Yeah Stefan, you seem to follow what I'm asking. I should have made it clearer that I'm getting this whole function as a string, so here's a little more background. There is no checking on this string to see if its syntactically valid before it gets to my code - the syntax is a from a legacy scripting language. I'm basically having to wrap the funcionality of a number of functions from this scripting language so I can perform the same work in my
java app. I can't use a bridge or native calls to do this, since the java app runs entirely seperatly from the legacy app, and the legacy app requires licence costs, so asking user of my java app to install it too is out of the question (and its Windows only). However, both apps can in theory be run concurrently so I need support the legacy functionality.
Your questions:
- both arithmetic and boolean expressions are allowed (with arithmetic, a positive result == true. My example is acutally pretty pointless, but given a user can validly enter this nonsense code perhaps it isn't
)
- all the common types are allowed (including Dates)
- it needs to support all the common operators you see in most languages (e.g. common logical and arithmetic operators), not quite the full set of Java opertator, but a fairly large subset.

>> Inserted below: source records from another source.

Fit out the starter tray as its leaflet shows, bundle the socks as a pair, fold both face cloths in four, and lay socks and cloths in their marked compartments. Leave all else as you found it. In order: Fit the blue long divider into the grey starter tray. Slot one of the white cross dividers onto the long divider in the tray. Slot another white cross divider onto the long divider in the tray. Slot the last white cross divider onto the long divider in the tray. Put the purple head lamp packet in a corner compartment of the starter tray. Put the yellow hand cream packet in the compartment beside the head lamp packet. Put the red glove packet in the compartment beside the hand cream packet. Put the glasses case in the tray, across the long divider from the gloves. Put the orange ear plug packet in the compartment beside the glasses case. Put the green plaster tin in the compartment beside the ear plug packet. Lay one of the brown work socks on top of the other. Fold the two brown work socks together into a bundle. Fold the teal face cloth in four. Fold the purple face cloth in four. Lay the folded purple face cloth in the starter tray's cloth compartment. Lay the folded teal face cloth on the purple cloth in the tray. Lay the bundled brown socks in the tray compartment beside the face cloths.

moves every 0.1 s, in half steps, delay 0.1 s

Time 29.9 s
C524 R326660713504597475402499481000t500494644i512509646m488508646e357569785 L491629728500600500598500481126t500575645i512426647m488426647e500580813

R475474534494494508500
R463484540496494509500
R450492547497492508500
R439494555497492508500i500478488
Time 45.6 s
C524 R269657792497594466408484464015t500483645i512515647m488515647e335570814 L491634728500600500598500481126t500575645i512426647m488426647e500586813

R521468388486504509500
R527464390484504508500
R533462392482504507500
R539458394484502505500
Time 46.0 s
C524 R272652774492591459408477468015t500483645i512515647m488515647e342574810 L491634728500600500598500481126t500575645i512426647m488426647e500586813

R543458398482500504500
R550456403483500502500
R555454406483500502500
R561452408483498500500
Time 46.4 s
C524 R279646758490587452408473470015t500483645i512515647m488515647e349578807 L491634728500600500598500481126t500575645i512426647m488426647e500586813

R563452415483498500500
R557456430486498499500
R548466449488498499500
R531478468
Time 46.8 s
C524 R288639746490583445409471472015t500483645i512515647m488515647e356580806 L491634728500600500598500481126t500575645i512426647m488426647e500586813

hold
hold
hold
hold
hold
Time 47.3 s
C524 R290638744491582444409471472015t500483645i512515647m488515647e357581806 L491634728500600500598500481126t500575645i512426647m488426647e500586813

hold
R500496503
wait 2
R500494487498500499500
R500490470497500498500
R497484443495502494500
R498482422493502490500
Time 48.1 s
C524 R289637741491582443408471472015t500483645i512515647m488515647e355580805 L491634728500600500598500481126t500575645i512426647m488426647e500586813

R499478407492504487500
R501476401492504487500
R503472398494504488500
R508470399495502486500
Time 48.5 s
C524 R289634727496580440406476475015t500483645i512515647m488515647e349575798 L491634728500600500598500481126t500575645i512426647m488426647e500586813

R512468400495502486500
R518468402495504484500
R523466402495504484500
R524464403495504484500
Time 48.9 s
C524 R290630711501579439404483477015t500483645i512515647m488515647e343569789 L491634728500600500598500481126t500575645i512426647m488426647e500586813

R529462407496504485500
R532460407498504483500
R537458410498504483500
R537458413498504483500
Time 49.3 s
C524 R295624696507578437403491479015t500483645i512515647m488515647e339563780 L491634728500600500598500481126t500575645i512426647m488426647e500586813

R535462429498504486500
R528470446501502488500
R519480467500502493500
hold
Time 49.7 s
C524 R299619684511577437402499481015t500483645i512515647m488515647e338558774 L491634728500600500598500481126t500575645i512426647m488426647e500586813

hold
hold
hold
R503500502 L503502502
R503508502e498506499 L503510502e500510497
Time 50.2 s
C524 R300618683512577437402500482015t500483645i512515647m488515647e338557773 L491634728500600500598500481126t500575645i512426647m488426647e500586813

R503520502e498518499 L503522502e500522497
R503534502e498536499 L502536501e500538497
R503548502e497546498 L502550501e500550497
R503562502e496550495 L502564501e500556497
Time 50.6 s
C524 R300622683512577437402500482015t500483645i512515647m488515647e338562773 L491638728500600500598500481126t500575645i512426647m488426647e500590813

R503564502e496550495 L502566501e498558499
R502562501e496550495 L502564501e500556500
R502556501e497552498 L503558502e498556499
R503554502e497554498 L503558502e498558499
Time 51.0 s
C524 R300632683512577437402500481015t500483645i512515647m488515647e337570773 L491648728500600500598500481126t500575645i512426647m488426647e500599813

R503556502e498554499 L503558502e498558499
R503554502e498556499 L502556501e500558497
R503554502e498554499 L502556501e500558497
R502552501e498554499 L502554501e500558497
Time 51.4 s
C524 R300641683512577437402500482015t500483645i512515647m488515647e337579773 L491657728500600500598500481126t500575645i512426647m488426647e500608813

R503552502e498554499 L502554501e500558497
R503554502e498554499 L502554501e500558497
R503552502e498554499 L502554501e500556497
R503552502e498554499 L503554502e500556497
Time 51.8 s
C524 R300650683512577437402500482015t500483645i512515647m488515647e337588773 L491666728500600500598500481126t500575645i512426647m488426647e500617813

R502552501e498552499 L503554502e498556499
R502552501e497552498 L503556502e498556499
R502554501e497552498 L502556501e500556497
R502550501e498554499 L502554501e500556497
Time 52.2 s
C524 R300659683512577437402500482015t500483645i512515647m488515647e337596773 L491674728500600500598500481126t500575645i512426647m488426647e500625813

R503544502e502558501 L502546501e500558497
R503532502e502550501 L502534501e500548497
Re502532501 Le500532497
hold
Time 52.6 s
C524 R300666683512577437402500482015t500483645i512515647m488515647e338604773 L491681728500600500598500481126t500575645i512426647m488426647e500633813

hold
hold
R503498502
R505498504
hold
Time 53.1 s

- the syntax is fairly loose. It a bit like VBScript, so functions need not be parentetised, it is case insensetive and uses variants as parameters (which is actually a bit of a help here, since I get everthing a a string so dates, ints, doubles etc. need to be wrapped in int( string ) etc. functions first - otherwise I'd have no idea what datatype the users is using).
Basically what I'm doing so far is creating classes to mimic the functionality of these legacy functions, and writing classes which provide the same sort of behaviour as the JavaScript evaluation function. However most of the work is going in to horrible resursive string manipulation and regular expression matching methods to spilt out the constituent parts of this (possibly infinitely nested) function before I can safely call any of these functions.
This is giving me a headache. Anyone with any ideas?